Post-modern movements seek to subvert and destroy the conventions and institutions they feel hold them back. But after they succeed in toppling modern institutions, the activists eventually turn on each other. History shows this pattern, as seen in the French Revolution's leaders' demise and the in-fighting within the Soviet Politburo. They then embrace pre-modern tribalism and authoritarianism with the new in-group in control.

Protect the miracle of progress by protecting modern politics

Scientific discoveries and technological innovations, supported by modern political systems, have revolutionized industries, communication, healthcare, and transportation. Modern politics prioritize education, ensuring that knowledge and skills are accessible to all, leading to a more informed and adaptable society.

We live in good times. We failed to teach this to the rising generation. But we can resist the calls to tear down institutions we dislike.

Every generation, civilization is invaded by barbarians; we call them children.

Hannah Arendt

The pre-modern, tribal barbarians came and this time, we failed to convert them to the modern cause. Now the barbarians are at the gates. Equipped with post-modern memes and the poor education we gave them, the new terminally online generation aims to tear down the social, technological, and political institutions that created the conditions for our prosperity.

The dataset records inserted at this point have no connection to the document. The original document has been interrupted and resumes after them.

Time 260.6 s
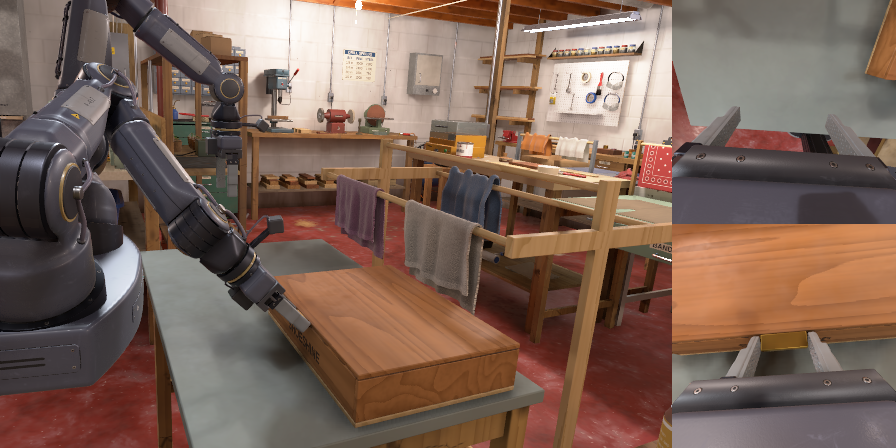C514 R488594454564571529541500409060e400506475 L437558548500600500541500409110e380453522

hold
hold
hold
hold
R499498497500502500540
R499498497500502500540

Be they members of the judiciary, vaccine makers, churches & religious communities, or bowling leagues & book clubs, post-modern political movements see them as enemies to be defeated or destroyed.

In doing so, they sow the seeds of a tyrannical crop for a pre-modernist to one day reap.

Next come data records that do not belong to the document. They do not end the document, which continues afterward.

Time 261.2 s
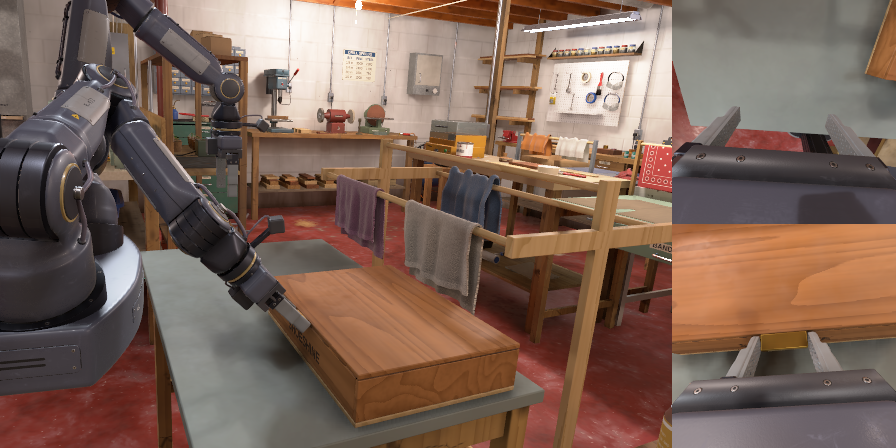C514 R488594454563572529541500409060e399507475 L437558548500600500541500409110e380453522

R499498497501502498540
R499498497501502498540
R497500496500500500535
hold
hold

But maybe we can help stitch back together the recent tears in our cultural fabric. These tears—that destroy mutual trust, undermine feelings of community and camaraderie, and reduce the care for humanity that drives us as a species to do hard things—must be repaired if we want the world to reembrace the institutions and ideals that make progress possible.

By resisting the temptations of post-modern politics, we can help to protect the institutions which in turn protect American progress. This entails active involvement in local communities, constructive disagreement, and adherence to the rules of the game even when it means we lose. It means pushing back on vaccine denialism without villainizing the confused, or countering election fraud conspiracy theories without dunking on the theorists.

Post-modernist politics rejects the idea that people can be reasoned with. But I think we’re better than that. Don’t you?